傻笑 · Answer 3 · Mon Apr 25 2022 13:51:14 GMT+0800 (China Standard Time)

Sorry for missing the issue. This seems to be an issue about PyTorch version. Please make sure you are using the most up-to-date version.

I'm sure that my PyTorch version 1.11.0, it still don't work.

傻笑 · Answer 4 · Mon Apr 25 2022 13:56:26 GMT+0800 (China Standard Time)

Sorry for missing the issue. This seems to be an issue about PyTorch version. Please make sure you are using the most up-to-date version.

I'm sure that my PyTorch version 1.11.0, it still don't work.

And my python version is 3.10.4

Ren Pang · Answer 5 · Mon Apr 25 2022 22:42:15 GMT+0800 (China Standard Time)

Emmm, that is strange. But it’s obviously the PyTorch and python version issue to import container from collection. I can’t guarantee to solve it since it’s an upstream issue.

Maybe you can refer https://discuss.pytorch.org/t/issues-on-using-nn-dataparallel-with-python-3-10-and-pytorch-1-11/146745

but please note TrojanZoo doesn’t support python 3.9. So you can’t solve it by downgrading.

Ren Pang · Answer 6 · Mon Apr 25 2022 23:01:18 GMT+0800 (China Standard Time)

I just figured it out.
The fixed PR doesn't land on pytorch 1.11.0
pytorch/pytorch#72239

So currently you have 2 workarounds:

Use only 1 GPU to avoid DataParallel usage by setting CUDA_VISIBLE_DEVICES=0
Use a nightly pytorch version that uses collections.abc.Container rather than collections.Container.

傻笑 · Answer 7 · Tue Apr 26 2022 10:53:14 GMT+0800 (China Standard Time)

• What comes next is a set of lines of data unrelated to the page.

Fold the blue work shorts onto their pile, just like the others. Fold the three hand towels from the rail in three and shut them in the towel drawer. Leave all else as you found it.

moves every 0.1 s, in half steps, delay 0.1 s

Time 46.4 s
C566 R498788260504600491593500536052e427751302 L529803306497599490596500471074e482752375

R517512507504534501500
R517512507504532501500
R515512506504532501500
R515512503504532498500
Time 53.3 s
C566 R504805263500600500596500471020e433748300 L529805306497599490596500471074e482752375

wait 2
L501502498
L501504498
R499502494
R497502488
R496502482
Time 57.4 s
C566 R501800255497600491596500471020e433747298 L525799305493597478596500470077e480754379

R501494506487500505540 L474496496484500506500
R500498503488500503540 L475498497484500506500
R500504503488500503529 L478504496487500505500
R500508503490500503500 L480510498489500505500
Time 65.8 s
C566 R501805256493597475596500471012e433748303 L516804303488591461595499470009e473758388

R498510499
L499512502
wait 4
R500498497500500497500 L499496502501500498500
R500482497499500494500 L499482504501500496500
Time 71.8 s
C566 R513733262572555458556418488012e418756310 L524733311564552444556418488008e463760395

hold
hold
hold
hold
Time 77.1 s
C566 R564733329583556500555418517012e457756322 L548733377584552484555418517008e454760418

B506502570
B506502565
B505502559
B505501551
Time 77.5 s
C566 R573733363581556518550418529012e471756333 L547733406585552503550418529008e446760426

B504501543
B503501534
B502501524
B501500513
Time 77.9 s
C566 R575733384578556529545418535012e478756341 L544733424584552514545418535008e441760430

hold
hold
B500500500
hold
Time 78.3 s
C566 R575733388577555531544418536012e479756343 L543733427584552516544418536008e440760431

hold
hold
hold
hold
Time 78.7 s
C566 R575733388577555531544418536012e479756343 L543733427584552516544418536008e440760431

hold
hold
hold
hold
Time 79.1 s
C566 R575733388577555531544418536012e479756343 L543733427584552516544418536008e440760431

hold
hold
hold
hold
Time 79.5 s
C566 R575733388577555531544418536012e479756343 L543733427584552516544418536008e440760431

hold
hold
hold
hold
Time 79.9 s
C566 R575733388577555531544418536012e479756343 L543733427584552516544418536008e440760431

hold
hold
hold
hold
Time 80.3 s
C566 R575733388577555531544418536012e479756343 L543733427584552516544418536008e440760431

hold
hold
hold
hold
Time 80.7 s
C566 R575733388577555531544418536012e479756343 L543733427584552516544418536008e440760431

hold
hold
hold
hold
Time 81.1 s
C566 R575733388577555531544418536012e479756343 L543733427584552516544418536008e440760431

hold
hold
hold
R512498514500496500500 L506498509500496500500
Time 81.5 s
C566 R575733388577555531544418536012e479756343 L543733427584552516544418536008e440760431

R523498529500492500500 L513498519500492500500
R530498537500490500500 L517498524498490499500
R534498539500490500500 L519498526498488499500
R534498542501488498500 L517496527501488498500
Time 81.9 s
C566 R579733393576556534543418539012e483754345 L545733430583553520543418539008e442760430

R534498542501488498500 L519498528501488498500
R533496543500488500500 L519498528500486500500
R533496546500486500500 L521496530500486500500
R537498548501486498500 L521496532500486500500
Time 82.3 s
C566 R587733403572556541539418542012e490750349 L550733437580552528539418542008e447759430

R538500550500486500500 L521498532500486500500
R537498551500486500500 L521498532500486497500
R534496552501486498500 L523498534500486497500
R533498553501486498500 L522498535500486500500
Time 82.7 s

I just figured it out. The fixed PR doesn't land on pytorch 1.11.0 pytorch/pytorch#72239

So currently you have 2 workarounds:

Use only 1 GPU to avoid DataParallel usage by setting CUDA_VISIBLE_DEVICES=0

Use a nightly pytorch version that uses collections.abc.Container rather than collections.Container.

Thank you for your reply again. I tried the first solution. It did work!